Honestly, I wouldn't recommmend absolute music for a beginner in most cases. Program music, stuff like Ma Vlast or the Symphonie fantastique or the Manfred Symphony or various symphonic poems are very useful in that they provide a context for someone dipping their toe into a new sound world. It's generally easier for a beginner to relate to "this is the part where Sarka and the rest of the rebel women slit the throats of the sleeping drunk men" rather than "here's where Mahler finally gets to the E-flat major chord he's been teasing for an hour."
   66. Lassus Posted: May 05, 2012 at 01:48 AM (#4123993)
I see your point, Dan, but I simply disagree, philosophically. I think the pressure of "Here's the program, you should see this happening" is difficult because it is STILL subjective. I prefer initial exposure being absolute music, which at least to me seems to have fewer constraints on the listener.
   67. Avoid running at all times.-S. Paige Posted: May 05, 2012 at 02:39 AM (#4124002)
Well I'm as cool as a cucumber in a bowl of hot sauce
You've got the rhyme and reason but no cause
Well if you're hot to trot you think you're slicker than grease
I've got news for you crews you'll be sucking like a leech

I'm really just so sad about MCA's passing. There was so much joy and fun in his art. Thanks Adam.
   68. Leroy Kincaid Posted: May 05, 2012 at 08:32 AM (#4124020)
Hell yes, find a good opera and check that #### out.

I dig classical music but can't stand opera for the most part.

The easiest guys to get into classical music tend to be the heavy metal fans. I'm not one, but there's a lot of overlap.

I think it's due mostly to the guitarists in metal/hard rock. The classically influenced styles of guys from Blackmore to Rhoads, to Malmsteen, et al likely led listeners to Bach, Mozart, etc.
   69. GGC don't think it can get longer than a novella Posted: May 05, 2012 at 08:51 AM (#4124024)
Ahhh, Bach! I'm partial to the fugue.

/ro'reilly
   70. Joe Bivens, Minor Genius Posted: May 05, 2012 at 01:03 PM (#4124153)
WERS in Boston was playing Cookie Puss in the '79 or '80. Wiki says it was recorded in '83, and while that may be true, there was a tape of it that is a bit different from that recording.

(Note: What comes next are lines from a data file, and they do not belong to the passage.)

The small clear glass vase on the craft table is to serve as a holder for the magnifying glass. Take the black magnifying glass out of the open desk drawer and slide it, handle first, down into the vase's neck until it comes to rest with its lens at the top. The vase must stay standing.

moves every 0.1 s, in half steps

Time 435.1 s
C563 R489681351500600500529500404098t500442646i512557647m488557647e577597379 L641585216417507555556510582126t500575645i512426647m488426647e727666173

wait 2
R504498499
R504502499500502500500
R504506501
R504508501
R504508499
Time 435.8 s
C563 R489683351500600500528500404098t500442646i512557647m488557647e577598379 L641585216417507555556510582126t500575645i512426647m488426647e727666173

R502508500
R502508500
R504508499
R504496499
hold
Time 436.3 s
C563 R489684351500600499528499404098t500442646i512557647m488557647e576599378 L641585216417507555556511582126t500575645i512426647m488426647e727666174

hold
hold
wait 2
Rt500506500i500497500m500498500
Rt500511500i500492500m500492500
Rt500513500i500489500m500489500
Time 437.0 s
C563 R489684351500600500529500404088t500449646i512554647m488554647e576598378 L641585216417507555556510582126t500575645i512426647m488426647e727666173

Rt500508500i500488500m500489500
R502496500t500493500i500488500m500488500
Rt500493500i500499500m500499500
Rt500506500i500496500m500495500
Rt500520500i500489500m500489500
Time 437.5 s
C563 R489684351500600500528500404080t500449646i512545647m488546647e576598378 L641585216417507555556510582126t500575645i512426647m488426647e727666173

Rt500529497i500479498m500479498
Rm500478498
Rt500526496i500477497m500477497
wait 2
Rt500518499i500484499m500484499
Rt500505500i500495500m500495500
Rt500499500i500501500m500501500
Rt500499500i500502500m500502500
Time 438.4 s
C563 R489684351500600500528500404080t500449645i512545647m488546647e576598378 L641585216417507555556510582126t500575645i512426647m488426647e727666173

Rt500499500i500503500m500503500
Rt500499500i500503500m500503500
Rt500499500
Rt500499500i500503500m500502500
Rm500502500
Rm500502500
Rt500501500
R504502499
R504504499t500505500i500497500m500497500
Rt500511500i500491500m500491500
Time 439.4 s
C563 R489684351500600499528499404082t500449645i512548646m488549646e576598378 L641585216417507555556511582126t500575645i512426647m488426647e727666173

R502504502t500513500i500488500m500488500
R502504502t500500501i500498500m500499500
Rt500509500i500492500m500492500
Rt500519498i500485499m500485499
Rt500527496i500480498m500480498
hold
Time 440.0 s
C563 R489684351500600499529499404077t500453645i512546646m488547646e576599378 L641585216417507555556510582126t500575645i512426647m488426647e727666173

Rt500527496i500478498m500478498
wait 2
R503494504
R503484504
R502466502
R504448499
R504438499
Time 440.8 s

The bass was much fuzzier, and much deeper, and slower. Somehoe, ERS had it, and played it a lot.
   71. depletion Posted: May 05, 2012 at 05:29 PM (#4124353)
I have a feeling that whenever I make the breakthrough to enjoying classical music, it might involve marijuana.

You're allowed to do that. Well, actually you aren't, but I'll give you a pass just this once.
Try a Beethoven Piano concerto. Try Wozzeck. Debussy sacred and profane danses. The list is long.

I think Run-DMC might have had the rock beats in rap before the Beasties, but there's no doubt that the Beastie Boys greatly expanded the audience for rap.